In Living Room Tangle, they wear dresses very like those that Lauren and I wore when we both wanted to be Betsy Ross on the Fourth of July. They are red, with a small print and long, tight sleeves and knee-length skirts. They wear white bib aprons, black Mary Janes. The twin on the left bends backward reaching up to grab her sister’s elbow. The twin on the right curls her head into her chest, grips a shared pigtail in hand. Each girl struggles to manipulate the other into a different positionthey are tied too close for comfort. The museum catalogue calls it “an endless loop like a Möbius strip.” The girls can only twist their braids and their bodies so they face one another, or so they look the other way. Their braided binds are not long enough to let them stand side by side.
I prefer Two Girls and a Potbelly Stove. It’s painted on wood, cut in the shape of a house with a Mansard roof and chimney. The stove belches a loopy cloud of bluish smoke. Cutler says, “Usually when there are birds in my paintings, they represent thoughts,” and here there are three black birds flying or falling down the chimney, four more dead in the corner, and one crushed at the girls’ feet. There may be another; there is a dark shape clasped tight in the taller girl’s hands.
These sisters wear pleated yellow dresses with pointy white collars and crisp sashes, white stockings and brown lace-up shoes. Their dark braids draw their faces together and they seem to lean in for a kiss. The one without the clasped bird-thought holds her sister’s shoulders. For each girl, one sturdy shoe is rooted to the golden floor; the other is lifted, trying to step away, but resigned at last to dancing.
Sarah Einstein received an honorable mention for her essay “Fat,” also written for Professor Kevin Oderman’s 618 class. Lauren Reed won the poetry category with her group of poems titled “A Lot of Noticing,” written for Professor Mary Ann Samyn’s 618 poetry class. Lauren also graduated from the program this May. Here are a few of Reed’s winning poems:
The Museum
In the Ming Dynasty,
a woman is a series of bird nests, some careful
balance between sentiment and architecture.
Each bronze figurine takes flight (despite me):
bird with backward head, broken wing
bird, bird with rusted beak.
Later I took a photo when no one was looking
four dead cardinals in a row, their tarsus’
tied together with tiny bits of string;
and all the wonder in the world can’t
make me okay with their being displayed.
Dispersion
Winter’s naked trees cut through the Blue Ridge
sudden sunset.
I miss the Rappahannock on my ankles,
Virginia rushing through my toes.
This I can’t ignore (like your kiss goodbye):
all the hills are lying in the distance,
like dozens of sleeping women.
Night Time
Try to stay calm; sometimes the whole thing is a draft.
Days end every now and then.
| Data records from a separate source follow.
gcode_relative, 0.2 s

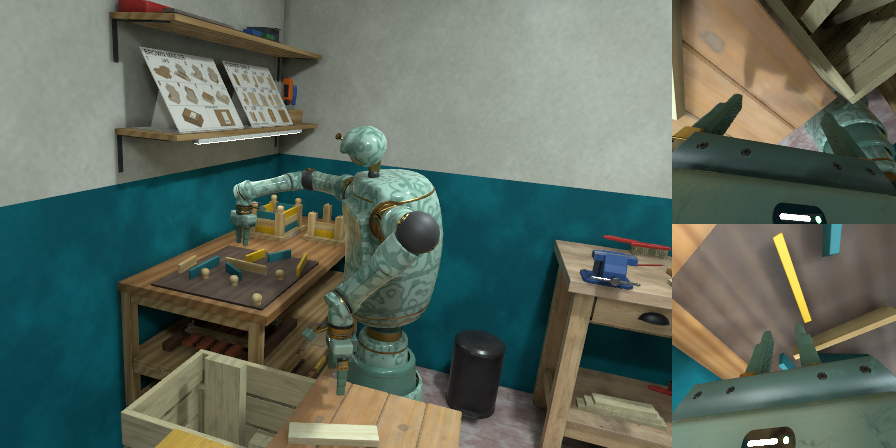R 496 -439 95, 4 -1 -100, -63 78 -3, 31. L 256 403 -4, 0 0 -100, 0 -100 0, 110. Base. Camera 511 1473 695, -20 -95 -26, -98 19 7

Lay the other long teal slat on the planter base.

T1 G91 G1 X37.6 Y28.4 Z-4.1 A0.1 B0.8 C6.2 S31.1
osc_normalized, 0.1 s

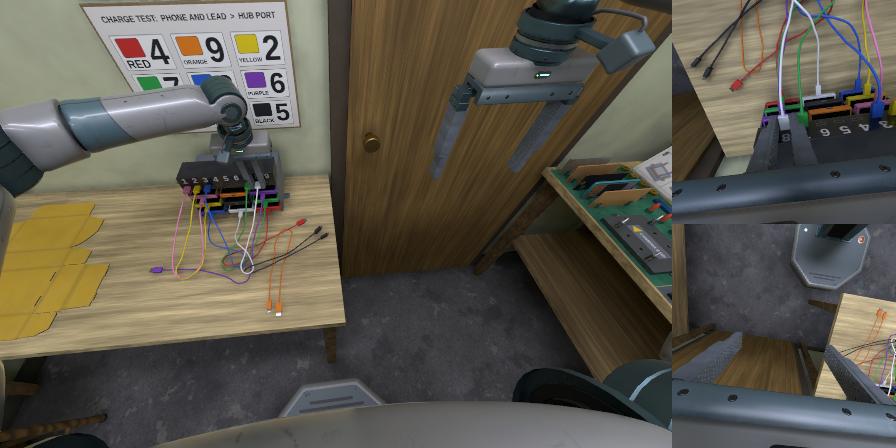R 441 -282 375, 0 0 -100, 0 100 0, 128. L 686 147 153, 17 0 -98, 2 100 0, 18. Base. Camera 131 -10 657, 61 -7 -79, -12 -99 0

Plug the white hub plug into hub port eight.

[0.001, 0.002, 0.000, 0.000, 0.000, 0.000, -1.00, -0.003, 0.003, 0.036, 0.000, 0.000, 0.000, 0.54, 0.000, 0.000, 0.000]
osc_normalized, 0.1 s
Makeup runs down the sink:
I see watercolors where there’s merely colored water,
but what poem could this line be for?
Continents form in shadows of dampness on my sleeve;
I name them and their lochs for my people.
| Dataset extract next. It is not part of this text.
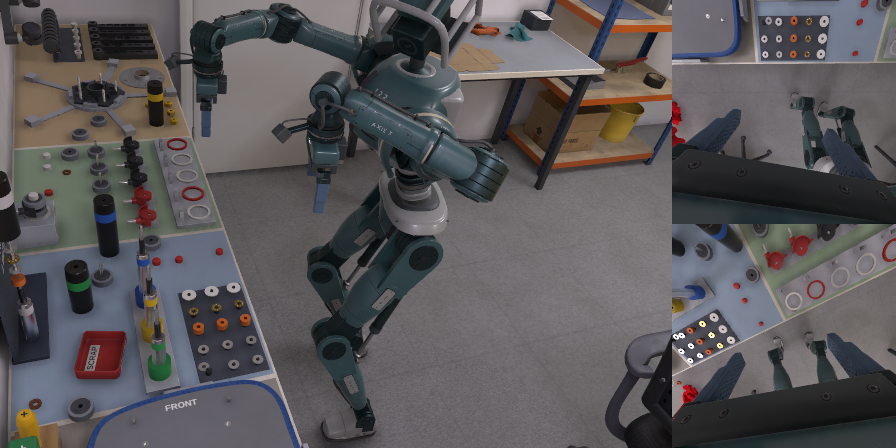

None of it may be very good, but
it’s out of me now
the way I first heard it.
Charity Gingerich, an MFA student who recently finished her second year in the program, received an honorable mention for poems written in both Professor Jim Harms’s and Professor Mary Ann Samyn’s 618 workshops. Congratulations to all of these recently-graduated alumni and current students, and thank you to the judges and professors who donated their time and expertise to these students’ work.